Step 1: Get a Bachelor's Degree

Most volcanology careers require graduate degrees, but students must first earn undergraduate degrees in related fields, such as geology or geoscience. Bachelor's degree programs in geology may include courses such as igneous and metamorphic rocks, earth processes, sedimentary rocks, geological history, geophysics, and geochemistry.

Step 2: Acquire Field Experience

Volcanologists and geologists need field experience to enhance their knowledge. Some bachelor's programs require students to participate in field projects, such as documenting geological features or mapping geological formations. Universities may also have geology research projects that students can participate in as interns.
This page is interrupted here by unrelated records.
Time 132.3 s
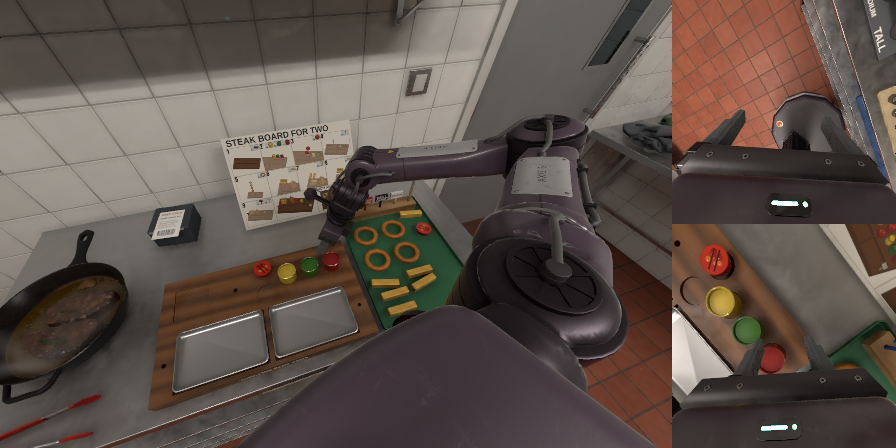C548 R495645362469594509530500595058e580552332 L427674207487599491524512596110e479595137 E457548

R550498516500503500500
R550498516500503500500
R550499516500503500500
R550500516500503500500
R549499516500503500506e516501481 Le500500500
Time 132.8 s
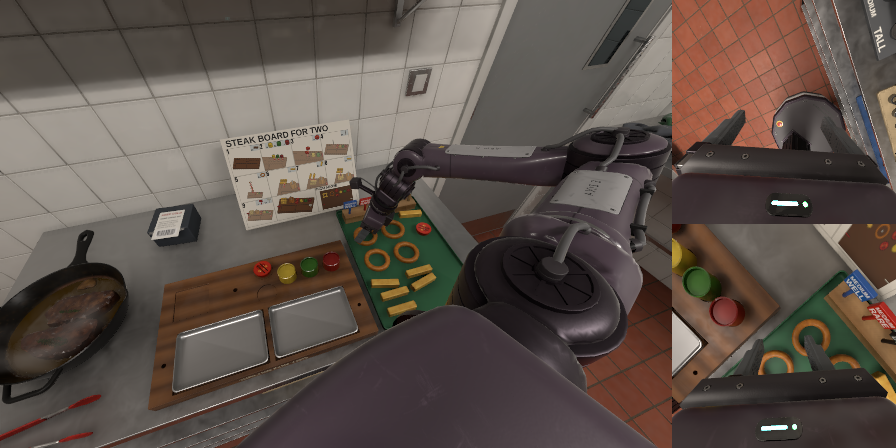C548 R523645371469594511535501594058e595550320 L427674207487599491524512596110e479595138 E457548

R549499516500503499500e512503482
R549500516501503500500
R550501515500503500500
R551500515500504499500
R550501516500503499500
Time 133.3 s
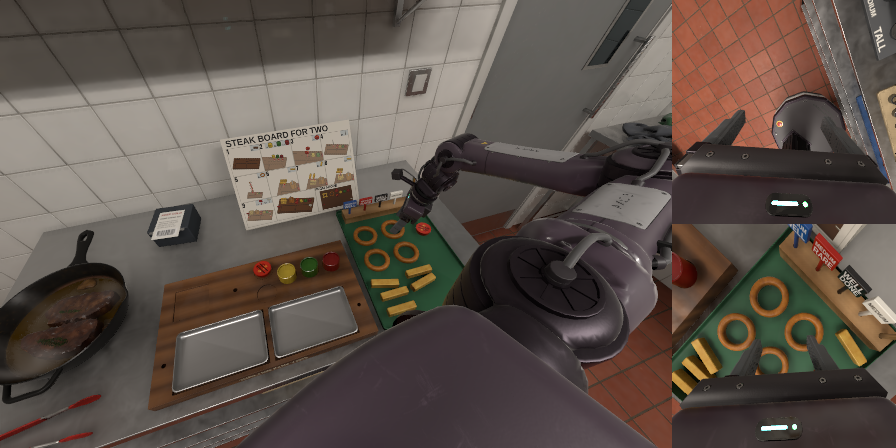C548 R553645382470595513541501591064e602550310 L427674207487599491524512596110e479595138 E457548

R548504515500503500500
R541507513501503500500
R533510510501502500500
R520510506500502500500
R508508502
Volcanoes are only located in certain places, so students interested in gaining research experience with volcanoes may have to travel to these locations.

Step 3: Earn a Graduate Degree

Information from the U.S. Bureau of Labor Statistics (BLS) shows that professionals with bachelor's degrees in geology can usually only work in entry-level research assistant positions. Running and organizing research projects requires individuals to obtain a graduate degree. In some cases, master's degrees in geology with concentrations in volcanology will suffice. However, individuals who hold doctoral degrees are often preferred.
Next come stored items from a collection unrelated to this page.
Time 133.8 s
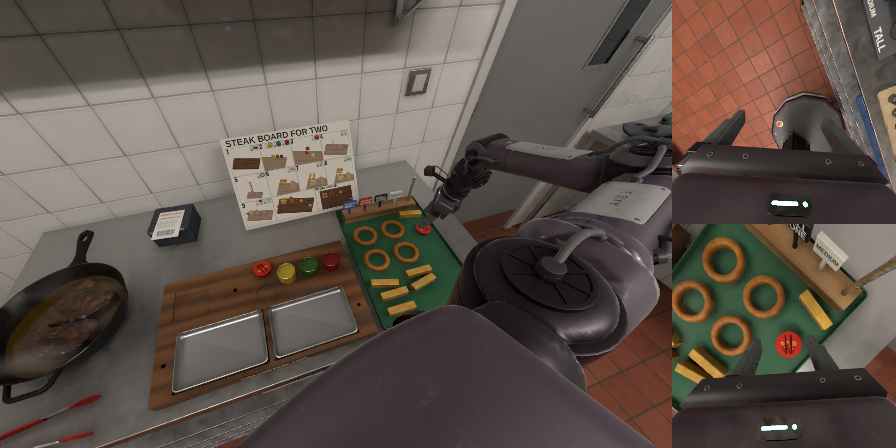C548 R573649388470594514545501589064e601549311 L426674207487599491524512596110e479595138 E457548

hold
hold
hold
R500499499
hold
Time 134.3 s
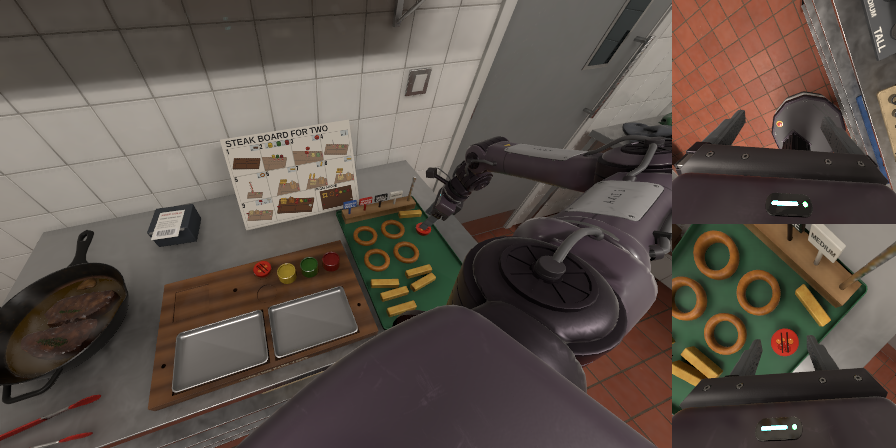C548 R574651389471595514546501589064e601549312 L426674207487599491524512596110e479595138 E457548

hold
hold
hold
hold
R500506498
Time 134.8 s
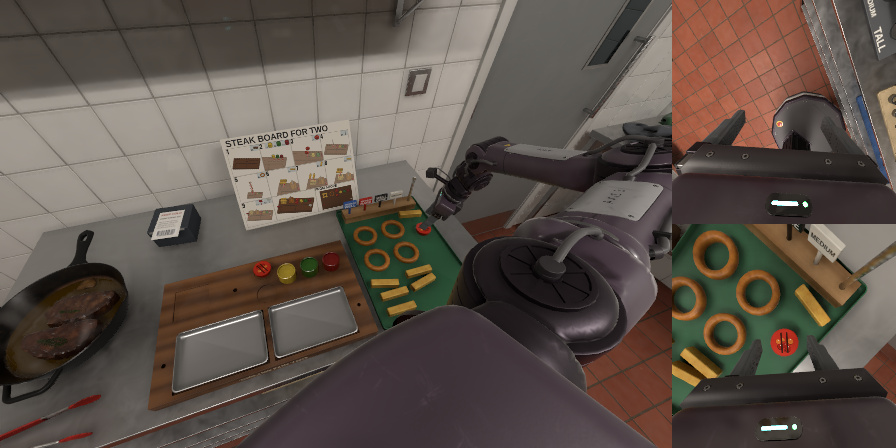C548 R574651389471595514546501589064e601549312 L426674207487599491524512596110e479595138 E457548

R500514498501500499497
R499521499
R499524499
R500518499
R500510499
Usually, students enroll in geology Ph.D. programs and then declare their focus in volcanology. Graduate students then choose coursework that relates to volcanoes, such as lava flows, disaster management, or explosive volcanism. Students must complete original research projects and write a dissertation to complete the program. Not all geology programs have research options in volcanology, so care should be taken when choosing a school.

Step 4: Look into Licensing Requirements

According to the BLS, since volcanologists often advise the public on whether volcanoes will erupt, they may be required to be licensed. License eligibility requirements may include possessing a certain level of education and work experience. License applicants may also have to pass written tests to earn licenses. Not all states require volcanologists to be licensed, so some professionals choose to earn certifications to prove their training and expertise.

Step 5: Continue to Learn

Employers look for individuals who are well informed in the field and possess a variety of skills needed to perform the job. After completing a Ph.D., individuals may pursue post-doctoral training to learn new skills in volcanology that were not emphasized in their graduate program, or delve further into topics related to their dissertation. No matter what the route an individual takes after completing a Ph.D., it is also important to stay up to date on volcanology research published in journals.

Aspiring volcanologists need graduate training, typically through a Ph.D. program in geology, with a focus on volcanology, though a master's degree may be sufficient. Additionally, licensure might be required depending on the state.